'In Our Blood'

New ultrasound research from Grainger Engineering faculty extends longstanding leadership in the field.

Spring 2022

More than 75 years after the Fry brothers arrived at Grainger Engineering, the university’s leadership in medical ultrasound research continues. Teams across campus are refining the tools, software, and techniques that constantly improve the performance of this critical healthcare technology.

“Medical technology and medical research has always been in our blood at Illinois,” said Professor Rashid Bashir, dean of The Grainger College of Engineering. “But relatively new efforts like the Carle Illinois College of Medicine and the Cancer Center at Illinois are really changing the game. They’re creating thriving collaborations, attracting talented faculty, and opening new avenues for funding from agencies like the National Institutes of Health. Ultrasound is just one area where the Carle Illinois College of Medicine and the Cancer Center are paying dividends -- but it’s a great example of what these new ways of organizing ourselves can do!”

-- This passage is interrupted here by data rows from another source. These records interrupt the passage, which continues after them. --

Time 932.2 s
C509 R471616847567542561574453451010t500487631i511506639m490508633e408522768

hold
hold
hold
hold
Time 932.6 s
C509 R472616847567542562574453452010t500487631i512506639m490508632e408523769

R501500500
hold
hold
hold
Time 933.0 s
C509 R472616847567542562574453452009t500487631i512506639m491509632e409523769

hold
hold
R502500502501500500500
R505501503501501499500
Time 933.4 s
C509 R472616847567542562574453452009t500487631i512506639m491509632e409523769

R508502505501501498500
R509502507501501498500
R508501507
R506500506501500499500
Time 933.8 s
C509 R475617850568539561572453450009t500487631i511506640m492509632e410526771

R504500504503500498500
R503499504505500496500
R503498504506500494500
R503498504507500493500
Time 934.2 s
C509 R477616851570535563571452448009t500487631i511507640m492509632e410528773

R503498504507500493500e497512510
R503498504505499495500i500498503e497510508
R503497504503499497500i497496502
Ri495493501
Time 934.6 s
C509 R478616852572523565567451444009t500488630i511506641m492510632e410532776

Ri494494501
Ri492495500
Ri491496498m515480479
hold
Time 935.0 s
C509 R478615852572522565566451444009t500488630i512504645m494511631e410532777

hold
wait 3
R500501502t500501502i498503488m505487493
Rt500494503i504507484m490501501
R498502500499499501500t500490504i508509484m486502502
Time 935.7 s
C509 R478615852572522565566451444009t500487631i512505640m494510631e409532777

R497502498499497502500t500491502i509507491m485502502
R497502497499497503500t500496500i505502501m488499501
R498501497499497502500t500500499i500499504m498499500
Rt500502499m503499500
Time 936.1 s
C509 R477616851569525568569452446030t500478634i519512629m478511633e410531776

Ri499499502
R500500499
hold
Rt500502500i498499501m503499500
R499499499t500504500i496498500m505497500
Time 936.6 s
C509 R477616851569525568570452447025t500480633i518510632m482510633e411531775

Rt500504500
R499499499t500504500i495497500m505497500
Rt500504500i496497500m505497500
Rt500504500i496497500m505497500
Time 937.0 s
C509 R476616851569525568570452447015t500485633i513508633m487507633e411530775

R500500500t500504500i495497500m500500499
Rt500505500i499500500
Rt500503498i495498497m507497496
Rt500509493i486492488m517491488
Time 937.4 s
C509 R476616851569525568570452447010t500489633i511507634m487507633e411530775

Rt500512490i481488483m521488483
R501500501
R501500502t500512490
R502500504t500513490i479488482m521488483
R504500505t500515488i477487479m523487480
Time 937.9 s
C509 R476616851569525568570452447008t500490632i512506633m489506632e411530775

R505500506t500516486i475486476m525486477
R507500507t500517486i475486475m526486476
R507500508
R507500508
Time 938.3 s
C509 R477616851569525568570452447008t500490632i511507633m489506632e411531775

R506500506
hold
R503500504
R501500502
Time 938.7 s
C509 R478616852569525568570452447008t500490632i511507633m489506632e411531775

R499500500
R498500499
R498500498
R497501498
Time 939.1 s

Ultrasound Computed Tomography

Mammography is the current state-of-the-art method for detecting and diagnosing breast cancer. But it doesn’t detect certain types of cancer. Professor Mark Anastasio, who is head of the Department of Bioengineering, and colleagues at Wayne State University are developing a method known as ultrasound computed tomography  (USCT) to improve the detection and management of breast cancer. USCT is similar to x-ray computed tomography in that it can create cross sectional images of three-dimensional tissue but uses ultrasound waves instead of x-rays to probe tissue.  

“The current methods of mammography or tomosynthesis are based on x-rays. Some small early-stage cancers, especially in younger women, are difficult to detect in such images, so the industry understands the need for improvement,” said Anastasio, an expert on computational imaging science and a Donald Biggar Willett Professor in Engineering. 

“Not only is USCT safer because it doesn’t involve ionizing radiation, it is more sensitive to certain tissue properties that will make it easier to detect subtle breast cancers.”

The study is funded by the National Institutes of Health.

Neoadjuvant Chemotherapy

Currently, it can take up to a few months to identify if a cancer treatment is working. Professor Michael Oelze and his team are out to change that, so that detectors can get an indication of positive impact in as little as a week. Oelze is part of the Department of Electrical & Computer Engineering and the Carle Illinois College of Medicine, as well as the Cancer Center at Illinois.

The project aims to identify the early response of breast cancer patients to neoadjuvant chemotherapy using quantitative ultrasound imaging technology. It includes collaborators from the Sunnybrook Health Sciences Centre in Toronto, and it is supported by the National Cancer Institute.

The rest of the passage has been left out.